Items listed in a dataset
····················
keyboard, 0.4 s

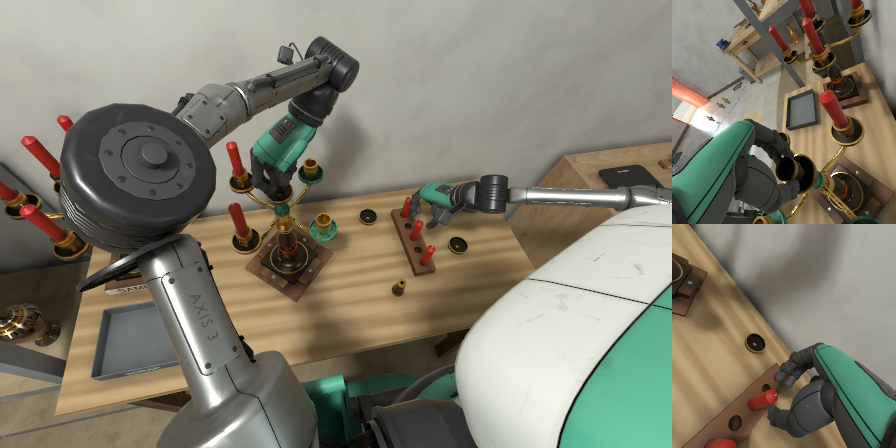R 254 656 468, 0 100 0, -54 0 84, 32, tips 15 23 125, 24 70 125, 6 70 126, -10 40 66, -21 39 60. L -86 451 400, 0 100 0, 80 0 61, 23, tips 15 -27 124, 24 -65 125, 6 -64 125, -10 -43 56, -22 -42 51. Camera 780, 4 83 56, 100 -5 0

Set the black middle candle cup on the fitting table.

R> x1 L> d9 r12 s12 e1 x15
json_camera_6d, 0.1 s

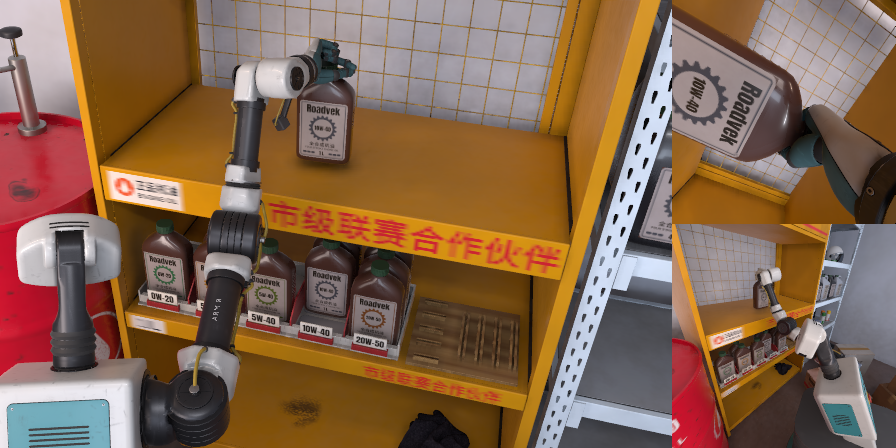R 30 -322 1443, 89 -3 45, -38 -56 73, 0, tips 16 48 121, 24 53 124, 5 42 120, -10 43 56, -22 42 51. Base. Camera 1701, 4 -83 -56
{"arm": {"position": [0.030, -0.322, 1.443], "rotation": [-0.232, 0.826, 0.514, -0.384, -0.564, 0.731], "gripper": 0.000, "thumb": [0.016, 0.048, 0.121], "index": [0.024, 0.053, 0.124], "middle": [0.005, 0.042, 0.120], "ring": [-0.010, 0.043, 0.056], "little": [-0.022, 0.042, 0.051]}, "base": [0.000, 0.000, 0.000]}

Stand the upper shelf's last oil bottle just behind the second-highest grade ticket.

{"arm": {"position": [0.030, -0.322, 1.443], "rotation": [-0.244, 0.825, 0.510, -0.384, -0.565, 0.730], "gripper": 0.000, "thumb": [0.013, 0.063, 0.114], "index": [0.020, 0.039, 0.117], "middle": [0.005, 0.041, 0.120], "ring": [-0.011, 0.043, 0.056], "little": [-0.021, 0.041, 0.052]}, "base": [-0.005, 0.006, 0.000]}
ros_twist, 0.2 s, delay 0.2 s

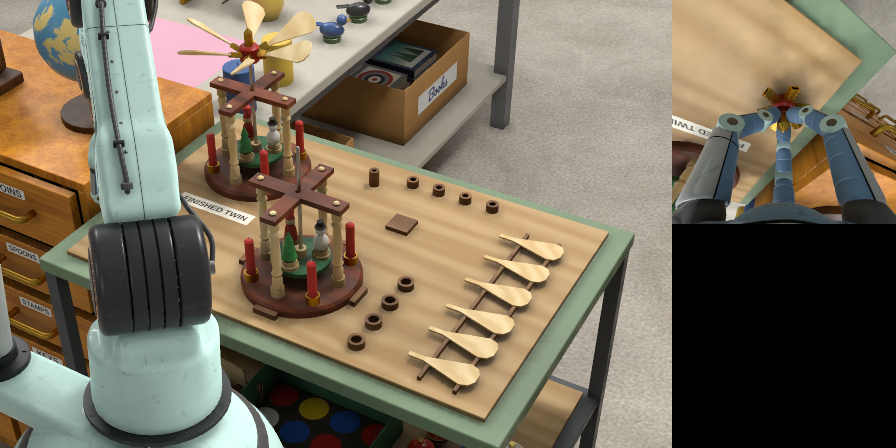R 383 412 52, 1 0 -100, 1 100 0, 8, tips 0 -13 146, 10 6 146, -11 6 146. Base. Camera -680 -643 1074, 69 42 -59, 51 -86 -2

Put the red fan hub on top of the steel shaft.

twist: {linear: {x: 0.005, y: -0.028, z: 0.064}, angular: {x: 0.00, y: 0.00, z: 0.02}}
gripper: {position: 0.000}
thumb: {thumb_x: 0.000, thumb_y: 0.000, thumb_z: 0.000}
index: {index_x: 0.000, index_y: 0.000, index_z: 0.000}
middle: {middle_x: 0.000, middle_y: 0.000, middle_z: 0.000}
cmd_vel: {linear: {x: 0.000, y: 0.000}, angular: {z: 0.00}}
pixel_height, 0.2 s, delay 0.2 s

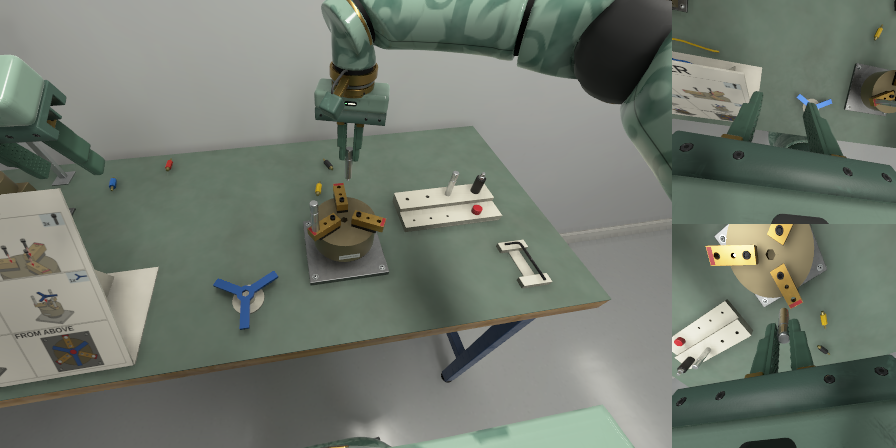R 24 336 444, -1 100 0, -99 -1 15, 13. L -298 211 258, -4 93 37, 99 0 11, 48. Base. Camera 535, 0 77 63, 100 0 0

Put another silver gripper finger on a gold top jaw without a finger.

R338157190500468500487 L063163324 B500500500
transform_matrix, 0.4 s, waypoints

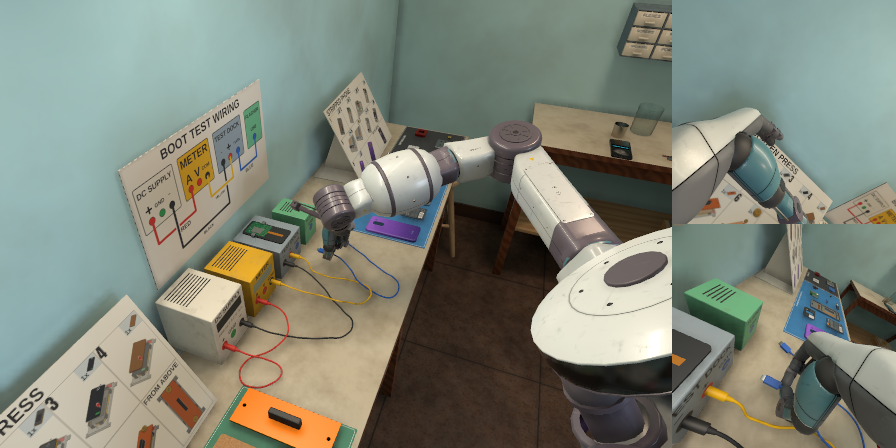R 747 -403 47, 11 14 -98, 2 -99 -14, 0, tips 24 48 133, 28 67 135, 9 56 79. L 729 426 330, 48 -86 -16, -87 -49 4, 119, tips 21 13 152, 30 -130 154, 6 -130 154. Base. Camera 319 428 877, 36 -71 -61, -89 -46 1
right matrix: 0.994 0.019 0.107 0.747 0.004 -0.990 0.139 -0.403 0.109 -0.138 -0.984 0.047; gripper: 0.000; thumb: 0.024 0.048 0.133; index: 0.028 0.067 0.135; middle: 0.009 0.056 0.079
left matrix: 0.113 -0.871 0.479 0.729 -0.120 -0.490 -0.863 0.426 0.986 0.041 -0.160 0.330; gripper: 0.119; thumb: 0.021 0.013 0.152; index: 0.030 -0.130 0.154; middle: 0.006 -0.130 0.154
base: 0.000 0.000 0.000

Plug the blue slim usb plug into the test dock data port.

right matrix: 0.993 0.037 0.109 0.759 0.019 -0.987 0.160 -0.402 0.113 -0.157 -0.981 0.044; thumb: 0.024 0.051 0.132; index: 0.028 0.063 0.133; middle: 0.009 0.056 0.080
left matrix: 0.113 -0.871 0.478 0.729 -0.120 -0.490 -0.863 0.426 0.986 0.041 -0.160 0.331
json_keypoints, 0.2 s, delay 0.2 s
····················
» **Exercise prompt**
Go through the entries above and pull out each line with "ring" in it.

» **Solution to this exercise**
{"arm": {"position": [0.030, -0.322, 1.443], "rotation": [-0.232, 0.826, 0.514, -0.384, -0.564, 0.731], "gripper": 0.000, "thumb": [0.016, 0.048, 0.121], "index": [0.024, 0.053, 0.124], "middle": [0.005, 0.042, 0.120], "ring": [-0.010, 0.043, 0.056], "little": [-0.022, 0.042, 0.051]}, "base": [0.000, 0.000, 0.000]}
{"arm": {"position": [0.030, -0.322, 1.443], "rotation": [-0.244, 0.825, 0.510, -0.384, -0.565, 0.730], "gripper": 0.000, "thumb": [0.013, 0.063, 0.114], "index": [0.020, 0.039, 0.117], "middle": [0.005, 0.041, 0.120], "ring": [-0.011, 0.043, 0.056], "little": [-0.021, 0.041, 0.052]}, "base": [-0.005, 0.006, 0.000]}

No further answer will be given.